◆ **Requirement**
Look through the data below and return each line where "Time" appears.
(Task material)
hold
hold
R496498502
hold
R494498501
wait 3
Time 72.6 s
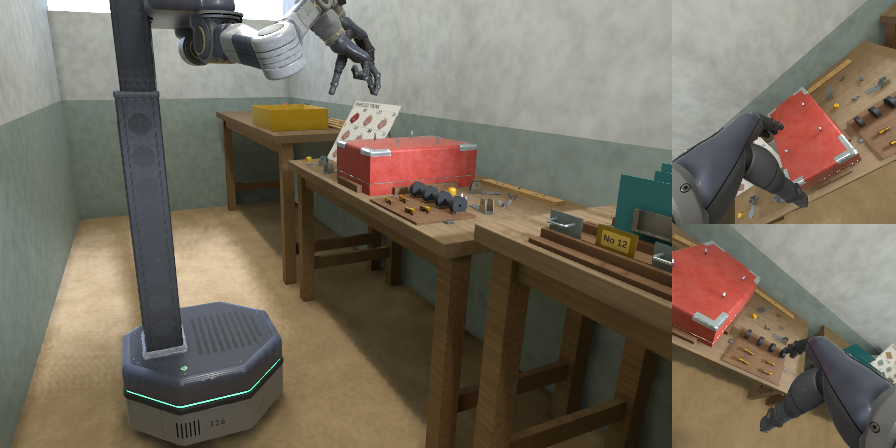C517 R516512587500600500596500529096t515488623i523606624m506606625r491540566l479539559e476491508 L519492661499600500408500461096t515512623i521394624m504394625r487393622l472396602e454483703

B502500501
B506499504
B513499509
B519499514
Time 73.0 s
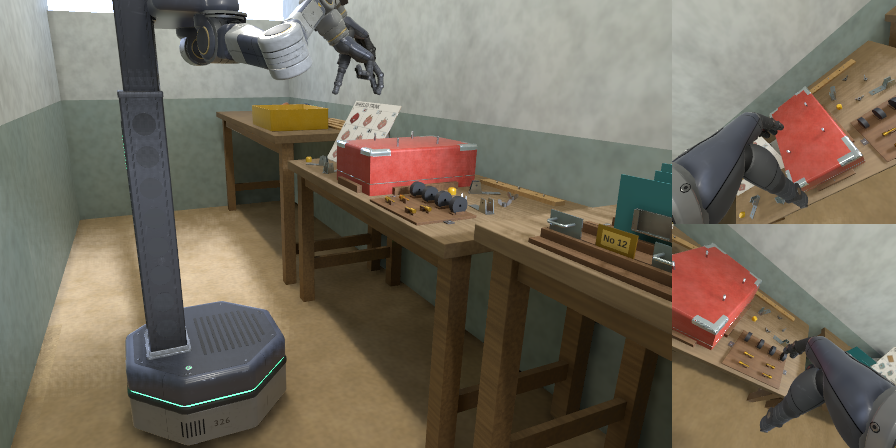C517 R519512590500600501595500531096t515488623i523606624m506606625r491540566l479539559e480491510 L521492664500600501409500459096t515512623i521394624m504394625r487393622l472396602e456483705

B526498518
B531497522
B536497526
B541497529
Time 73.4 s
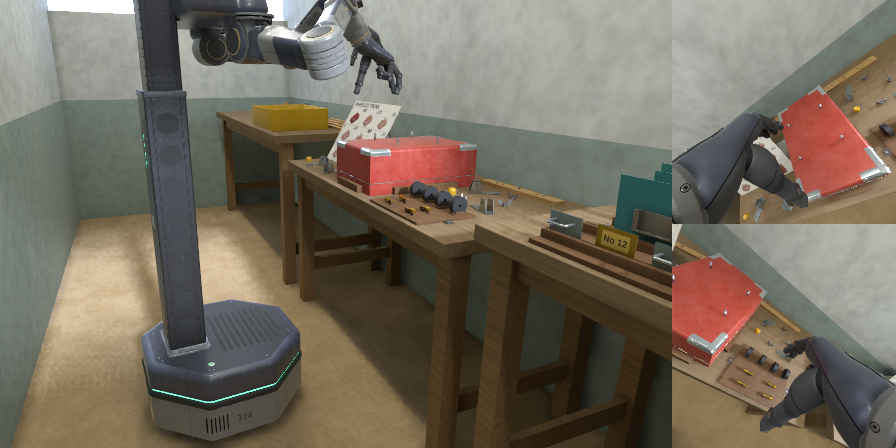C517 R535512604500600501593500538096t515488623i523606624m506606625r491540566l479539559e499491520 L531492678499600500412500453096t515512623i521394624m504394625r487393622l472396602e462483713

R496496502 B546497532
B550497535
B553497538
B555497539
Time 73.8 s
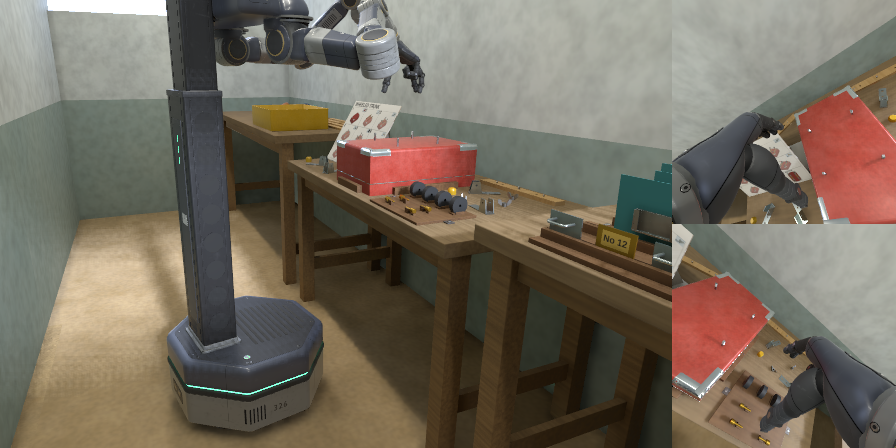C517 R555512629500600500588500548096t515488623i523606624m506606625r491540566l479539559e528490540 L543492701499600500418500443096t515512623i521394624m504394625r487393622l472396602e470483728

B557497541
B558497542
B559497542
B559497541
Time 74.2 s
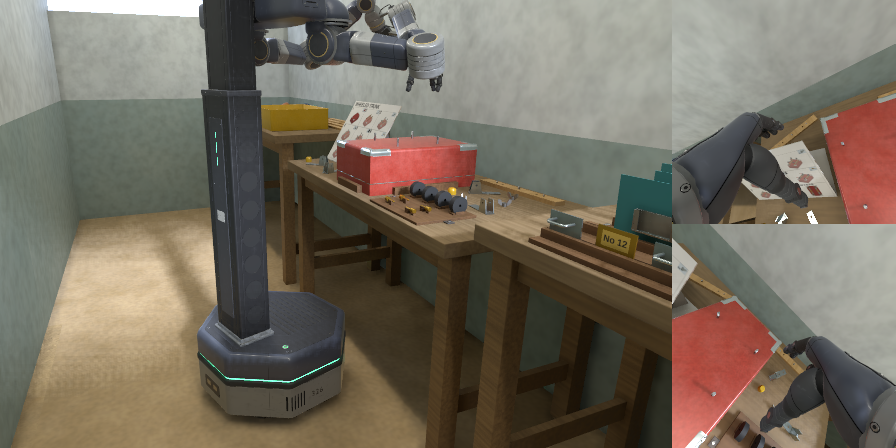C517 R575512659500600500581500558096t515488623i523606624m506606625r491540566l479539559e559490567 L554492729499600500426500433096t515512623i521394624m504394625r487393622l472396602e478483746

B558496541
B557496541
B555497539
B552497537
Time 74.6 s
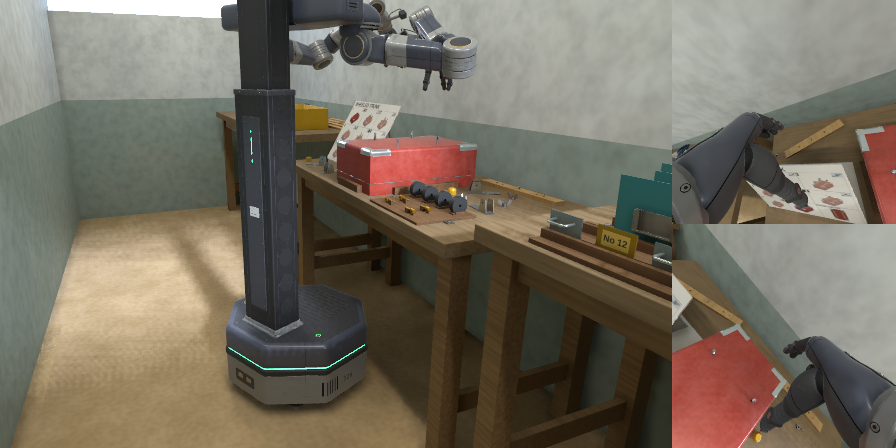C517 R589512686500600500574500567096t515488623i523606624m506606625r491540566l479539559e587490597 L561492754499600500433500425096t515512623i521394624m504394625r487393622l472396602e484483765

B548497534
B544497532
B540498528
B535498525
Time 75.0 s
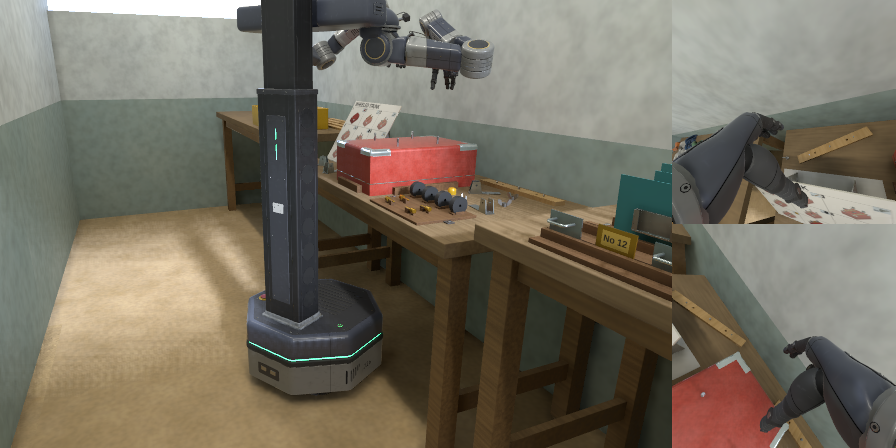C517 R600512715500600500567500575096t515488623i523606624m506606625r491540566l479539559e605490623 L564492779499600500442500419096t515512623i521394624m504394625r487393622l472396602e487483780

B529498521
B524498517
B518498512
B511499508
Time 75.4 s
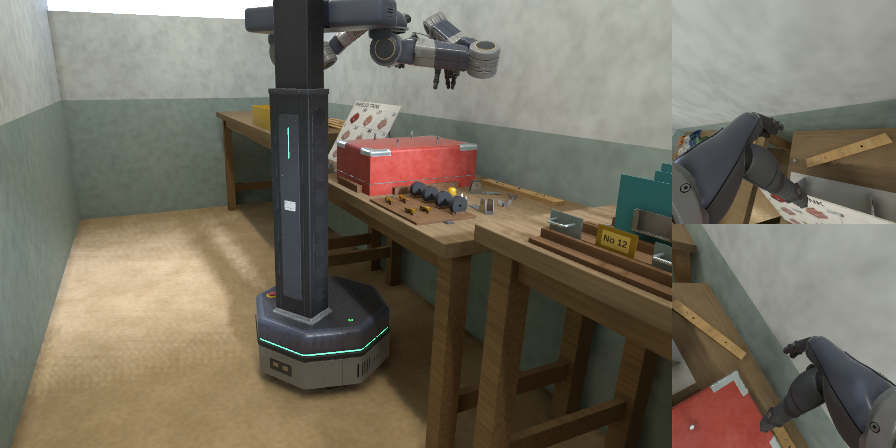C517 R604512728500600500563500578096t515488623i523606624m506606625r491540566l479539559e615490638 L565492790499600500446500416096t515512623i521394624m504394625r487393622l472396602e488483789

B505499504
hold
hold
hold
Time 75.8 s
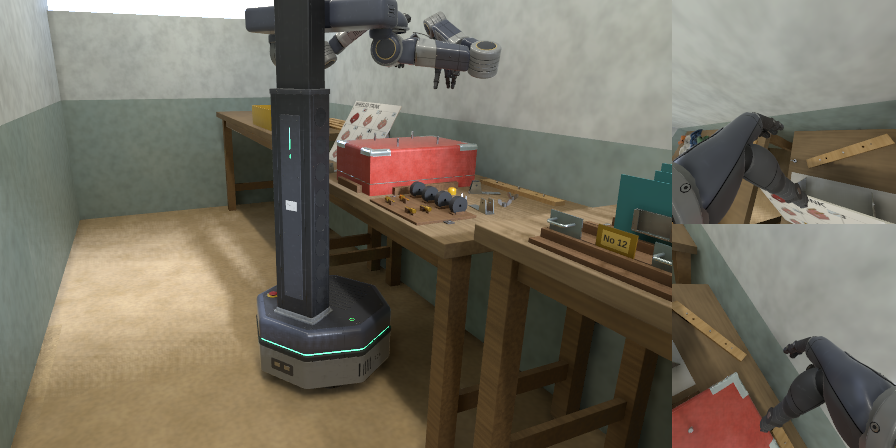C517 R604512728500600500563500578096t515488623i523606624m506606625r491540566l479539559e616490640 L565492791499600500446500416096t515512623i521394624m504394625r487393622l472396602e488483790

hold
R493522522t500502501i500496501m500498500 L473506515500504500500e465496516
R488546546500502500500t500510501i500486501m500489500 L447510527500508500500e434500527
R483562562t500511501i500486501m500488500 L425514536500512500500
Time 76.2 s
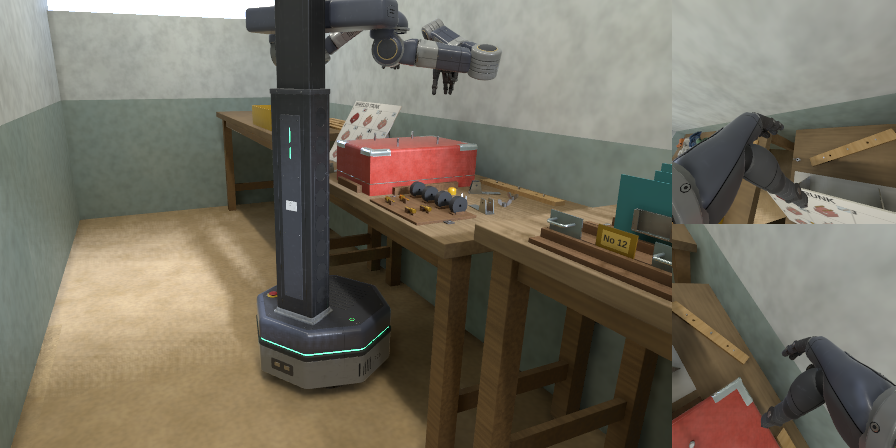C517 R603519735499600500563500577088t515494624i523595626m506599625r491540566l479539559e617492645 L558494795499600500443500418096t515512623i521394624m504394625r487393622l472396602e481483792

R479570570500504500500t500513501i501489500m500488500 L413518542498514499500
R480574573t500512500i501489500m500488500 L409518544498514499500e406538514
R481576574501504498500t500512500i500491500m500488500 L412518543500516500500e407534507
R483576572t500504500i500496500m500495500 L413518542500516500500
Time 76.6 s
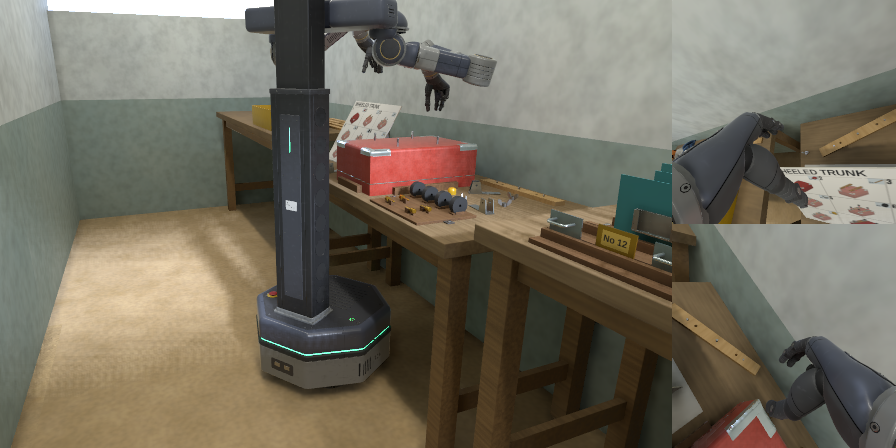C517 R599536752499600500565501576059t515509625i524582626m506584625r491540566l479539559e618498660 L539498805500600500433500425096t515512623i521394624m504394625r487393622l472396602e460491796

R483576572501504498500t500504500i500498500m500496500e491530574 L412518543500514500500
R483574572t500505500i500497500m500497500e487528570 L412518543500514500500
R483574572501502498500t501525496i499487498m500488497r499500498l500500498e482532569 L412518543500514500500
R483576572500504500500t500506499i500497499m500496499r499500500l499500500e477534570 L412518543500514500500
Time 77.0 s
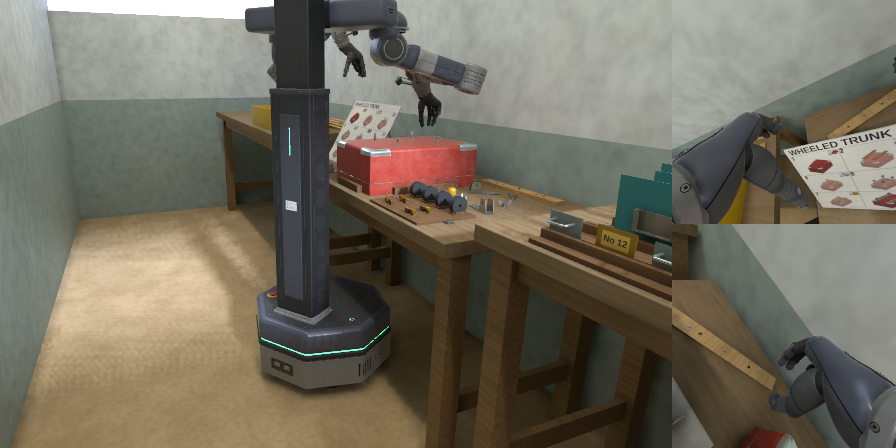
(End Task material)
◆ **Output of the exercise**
Time 72.6 s
Time 73.0 s
Time 73.4 s
Time 73.8 s
Time 74.2 s
Time 74.6 s
Time 75.0 s
Time 75.4 s
Time 75.8 s
Time 76.2 s
Time 76.6 s
Time 77.0 s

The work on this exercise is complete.